I am trying to use Pandas and SQLAlchemy to run a query on a MySQL instance. In the actual query, there is a 'WHERE' statement referencing a specific date. I'd like to run this query separately for each date in a Python list, and append each date's dataframe iteratively to another Master dataframe. My code right now looks like this (excluding SQLAlchemy engine creation):
dates = ['2016-01-12','2016-01-13','2016-01-14']
for day in dates:
query="""SELECT * from schema.table WHERE date = '%s' """
df = pd.read_sql_query(query,engine)
frame.append(df)
My error is
/opt/rh/python27/root/usr/lib64/python2.7/site-packages/MySQLdb/cursors.pyc in execute(self, query, args)
157 query = query.encode(charset)
158 if args is not None:
--> 159 query = query % db.literal(args)
160 try:
161 r = self._query(query)
TypeError: not enough arguments for format string
I'm wondering what the best way to insert the string from the list into my query string is?
Use params to parameterize your query:
dates = ['2016-01-12', '2016-01-13', '2016-01-14']
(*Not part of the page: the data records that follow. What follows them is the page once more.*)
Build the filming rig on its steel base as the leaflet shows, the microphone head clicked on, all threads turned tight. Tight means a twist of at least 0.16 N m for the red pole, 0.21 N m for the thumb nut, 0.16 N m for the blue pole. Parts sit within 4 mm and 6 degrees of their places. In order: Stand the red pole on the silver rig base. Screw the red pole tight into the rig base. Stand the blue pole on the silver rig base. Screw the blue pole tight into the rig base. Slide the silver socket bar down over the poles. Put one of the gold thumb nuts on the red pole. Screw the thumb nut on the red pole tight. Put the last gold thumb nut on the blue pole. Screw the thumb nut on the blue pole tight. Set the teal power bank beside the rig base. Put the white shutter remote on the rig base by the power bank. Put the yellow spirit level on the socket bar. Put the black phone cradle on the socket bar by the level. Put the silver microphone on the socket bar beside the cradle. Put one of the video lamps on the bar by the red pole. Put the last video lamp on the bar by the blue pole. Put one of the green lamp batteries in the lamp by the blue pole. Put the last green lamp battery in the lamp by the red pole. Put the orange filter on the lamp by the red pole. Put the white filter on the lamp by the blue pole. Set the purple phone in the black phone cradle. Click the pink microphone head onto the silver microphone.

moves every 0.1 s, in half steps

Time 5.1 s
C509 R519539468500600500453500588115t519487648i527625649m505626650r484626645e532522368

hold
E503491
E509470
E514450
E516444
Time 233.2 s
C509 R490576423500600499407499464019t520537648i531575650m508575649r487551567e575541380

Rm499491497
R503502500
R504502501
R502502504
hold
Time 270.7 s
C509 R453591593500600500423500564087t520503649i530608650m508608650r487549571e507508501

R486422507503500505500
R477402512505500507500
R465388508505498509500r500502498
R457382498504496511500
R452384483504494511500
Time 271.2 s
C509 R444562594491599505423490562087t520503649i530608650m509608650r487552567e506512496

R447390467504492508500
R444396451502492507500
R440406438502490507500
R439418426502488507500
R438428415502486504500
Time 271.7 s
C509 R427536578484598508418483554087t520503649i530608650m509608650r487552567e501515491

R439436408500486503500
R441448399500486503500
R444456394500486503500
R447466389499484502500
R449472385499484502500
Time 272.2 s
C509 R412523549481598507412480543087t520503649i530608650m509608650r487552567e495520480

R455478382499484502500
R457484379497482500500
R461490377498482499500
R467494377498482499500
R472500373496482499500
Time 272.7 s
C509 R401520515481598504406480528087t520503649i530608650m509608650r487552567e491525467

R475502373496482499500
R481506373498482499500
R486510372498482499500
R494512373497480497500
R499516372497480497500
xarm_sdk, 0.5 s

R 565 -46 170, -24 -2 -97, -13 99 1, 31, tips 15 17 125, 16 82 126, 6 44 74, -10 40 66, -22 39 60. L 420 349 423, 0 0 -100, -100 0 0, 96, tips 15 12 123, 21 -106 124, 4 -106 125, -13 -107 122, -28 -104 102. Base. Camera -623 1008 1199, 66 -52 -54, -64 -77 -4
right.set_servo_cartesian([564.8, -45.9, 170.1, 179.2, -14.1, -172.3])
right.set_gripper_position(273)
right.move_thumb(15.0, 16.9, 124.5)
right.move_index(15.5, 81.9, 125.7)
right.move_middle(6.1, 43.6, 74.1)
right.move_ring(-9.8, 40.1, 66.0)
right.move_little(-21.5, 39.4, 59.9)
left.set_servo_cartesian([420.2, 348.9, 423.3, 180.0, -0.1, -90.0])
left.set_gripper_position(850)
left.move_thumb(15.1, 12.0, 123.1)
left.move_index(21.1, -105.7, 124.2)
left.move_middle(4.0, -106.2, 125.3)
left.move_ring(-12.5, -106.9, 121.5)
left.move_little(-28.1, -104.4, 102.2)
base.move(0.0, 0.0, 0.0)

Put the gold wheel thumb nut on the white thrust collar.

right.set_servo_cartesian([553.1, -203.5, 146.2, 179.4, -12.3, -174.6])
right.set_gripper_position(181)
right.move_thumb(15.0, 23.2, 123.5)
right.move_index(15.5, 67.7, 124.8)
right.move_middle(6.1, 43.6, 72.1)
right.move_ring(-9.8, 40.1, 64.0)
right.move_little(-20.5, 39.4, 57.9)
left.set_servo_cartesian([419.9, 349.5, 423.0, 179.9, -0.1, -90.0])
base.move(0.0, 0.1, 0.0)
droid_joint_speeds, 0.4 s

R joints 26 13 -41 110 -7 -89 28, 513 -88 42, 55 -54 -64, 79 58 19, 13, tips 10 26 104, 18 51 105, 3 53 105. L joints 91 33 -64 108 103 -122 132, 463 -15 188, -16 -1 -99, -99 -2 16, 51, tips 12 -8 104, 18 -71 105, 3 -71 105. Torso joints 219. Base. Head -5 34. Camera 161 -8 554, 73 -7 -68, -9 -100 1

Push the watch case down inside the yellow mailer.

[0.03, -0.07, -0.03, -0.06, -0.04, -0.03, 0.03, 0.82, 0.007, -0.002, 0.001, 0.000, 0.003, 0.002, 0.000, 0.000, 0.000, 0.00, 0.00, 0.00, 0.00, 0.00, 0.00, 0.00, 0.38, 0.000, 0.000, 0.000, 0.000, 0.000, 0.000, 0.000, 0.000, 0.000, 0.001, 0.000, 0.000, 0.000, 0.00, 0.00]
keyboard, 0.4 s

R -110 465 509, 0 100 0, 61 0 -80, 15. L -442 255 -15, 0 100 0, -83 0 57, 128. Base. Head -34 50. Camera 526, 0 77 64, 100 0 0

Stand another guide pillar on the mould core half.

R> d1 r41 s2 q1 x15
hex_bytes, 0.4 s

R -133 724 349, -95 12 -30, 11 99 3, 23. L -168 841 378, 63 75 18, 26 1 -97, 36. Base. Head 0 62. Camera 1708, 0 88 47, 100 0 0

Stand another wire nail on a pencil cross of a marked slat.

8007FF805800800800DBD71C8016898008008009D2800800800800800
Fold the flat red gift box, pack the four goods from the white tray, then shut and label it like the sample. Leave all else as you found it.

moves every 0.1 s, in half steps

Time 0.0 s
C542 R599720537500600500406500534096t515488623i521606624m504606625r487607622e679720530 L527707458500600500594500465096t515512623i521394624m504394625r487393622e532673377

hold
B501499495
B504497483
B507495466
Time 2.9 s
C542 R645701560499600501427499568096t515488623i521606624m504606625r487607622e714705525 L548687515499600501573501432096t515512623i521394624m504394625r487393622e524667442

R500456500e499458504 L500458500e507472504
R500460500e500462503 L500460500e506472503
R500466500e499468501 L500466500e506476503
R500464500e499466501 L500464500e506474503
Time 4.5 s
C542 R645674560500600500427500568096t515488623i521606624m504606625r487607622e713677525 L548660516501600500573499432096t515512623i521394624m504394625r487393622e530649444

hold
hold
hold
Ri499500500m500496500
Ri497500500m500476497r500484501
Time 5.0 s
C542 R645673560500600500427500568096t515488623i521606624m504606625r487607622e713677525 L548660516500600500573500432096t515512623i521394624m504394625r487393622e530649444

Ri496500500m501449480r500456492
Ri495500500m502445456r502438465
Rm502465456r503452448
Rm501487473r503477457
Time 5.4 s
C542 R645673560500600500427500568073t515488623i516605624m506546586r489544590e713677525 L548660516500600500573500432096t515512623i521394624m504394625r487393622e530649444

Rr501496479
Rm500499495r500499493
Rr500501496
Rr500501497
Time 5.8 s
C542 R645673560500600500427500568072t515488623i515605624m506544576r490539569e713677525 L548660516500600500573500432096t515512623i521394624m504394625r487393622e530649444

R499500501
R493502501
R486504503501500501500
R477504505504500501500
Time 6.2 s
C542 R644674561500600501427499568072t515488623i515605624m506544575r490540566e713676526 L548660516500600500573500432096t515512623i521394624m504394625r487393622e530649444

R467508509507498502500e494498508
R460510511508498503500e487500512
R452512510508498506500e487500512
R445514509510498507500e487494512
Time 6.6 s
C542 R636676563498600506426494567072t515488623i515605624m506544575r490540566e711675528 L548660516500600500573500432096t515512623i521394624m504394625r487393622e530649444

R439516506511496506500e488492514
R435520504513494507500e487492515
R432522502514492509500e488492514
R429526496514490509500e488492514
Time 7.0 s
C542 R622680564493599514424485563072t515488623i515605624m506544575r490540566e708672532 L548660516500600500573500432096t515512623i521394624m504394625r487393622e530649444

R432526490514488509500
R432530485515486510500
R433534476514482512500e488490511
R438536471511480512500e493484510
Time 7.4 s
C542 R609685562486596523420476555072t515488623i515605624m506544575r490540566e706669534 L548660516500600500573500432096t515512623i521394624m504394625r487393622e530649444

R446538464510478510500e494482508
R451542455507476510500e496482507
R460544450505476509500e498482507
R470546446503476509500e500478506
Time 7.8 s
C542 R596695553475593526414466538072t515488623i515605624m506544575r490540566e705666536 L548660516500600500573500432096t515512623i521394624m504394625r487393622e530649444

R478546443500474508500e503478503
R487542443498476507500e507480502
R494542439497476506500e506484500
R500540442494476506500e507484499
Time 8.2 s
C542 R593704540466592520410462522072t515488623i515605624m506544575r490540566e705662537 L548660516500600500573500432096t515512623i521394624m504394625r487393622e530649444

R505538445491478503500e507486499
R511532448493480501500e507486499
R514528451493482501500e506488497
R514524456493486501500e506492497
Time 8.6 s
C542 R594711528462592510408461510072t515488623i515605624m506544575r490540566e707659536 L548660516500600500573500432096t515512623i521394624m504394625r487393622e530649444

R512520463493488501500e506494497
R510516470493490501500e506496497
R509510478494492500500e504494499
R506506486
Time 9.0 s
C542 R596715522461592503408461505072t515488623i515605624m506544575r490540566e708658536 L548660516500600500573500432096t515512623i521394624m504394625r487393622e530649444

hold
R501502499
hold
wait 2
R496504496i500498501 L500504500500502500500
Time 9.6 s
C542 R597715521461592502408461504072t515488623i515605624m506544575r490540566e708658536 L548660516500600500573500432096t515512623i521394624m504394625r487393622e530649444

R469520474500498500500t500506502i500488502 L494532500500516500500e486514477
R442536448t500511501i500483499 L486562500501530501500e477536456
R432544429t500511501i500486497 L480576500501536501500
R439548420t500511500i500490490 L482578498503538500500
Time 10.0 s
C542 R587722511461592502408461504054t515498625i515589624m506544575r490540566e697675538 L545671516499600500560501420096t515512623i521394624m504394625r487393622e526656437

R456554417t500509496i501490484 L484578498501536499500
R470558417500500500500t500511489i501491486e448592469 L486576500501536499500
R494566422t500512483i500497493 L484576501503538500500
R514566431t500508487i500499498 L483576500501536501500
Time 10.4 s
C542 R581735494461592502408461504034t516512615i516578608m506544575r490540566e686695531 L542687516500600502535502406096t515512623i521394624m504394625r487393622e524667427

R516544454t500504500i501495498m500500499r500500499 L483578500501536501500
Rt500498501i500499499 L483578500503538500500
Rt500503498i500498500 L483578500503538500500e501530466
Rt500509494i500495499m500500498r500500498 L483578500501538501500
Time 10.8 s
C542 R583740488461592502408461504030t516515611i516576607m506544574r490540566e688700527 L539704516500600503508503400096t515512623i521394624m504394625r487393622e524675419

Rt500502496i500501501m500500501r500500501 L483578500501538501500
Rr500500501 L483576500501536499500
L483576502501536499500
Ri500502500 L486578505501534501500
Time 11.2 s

query = """SELECT * from schema.table WHERE date = %s"""
for day in dates:
df = pd.read_sql_query(query, engine, params=(day, ))
frame.append(df)
Note that I've removed the quotes around the %s placeholder - the data type conversions would be handled by the database driver itself. It would put quotes implicitly if needed.
And, you can define the query before the loop once - no need to do it inside.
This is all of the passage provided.